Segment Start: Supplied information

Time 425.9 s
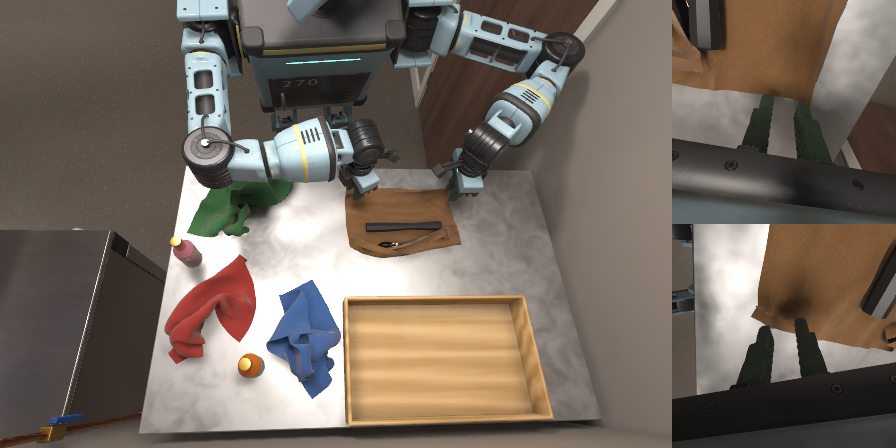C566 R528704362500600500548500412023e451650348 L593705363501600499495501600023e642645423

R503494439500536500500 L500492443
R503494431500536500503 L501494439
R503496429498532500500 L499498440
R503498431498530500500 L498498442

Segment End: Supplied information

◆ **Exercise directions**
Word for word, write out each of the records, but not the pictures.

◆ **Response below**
Time 425.9 s
C566 R528704362500600500548500412023e451650348 L593705363501600499495501600023e642645423

R503494439500536500500 L500492443
R503494431500536500503 L501494439
R503496429498532500500 L499498440
R503498431498530500500 L498498442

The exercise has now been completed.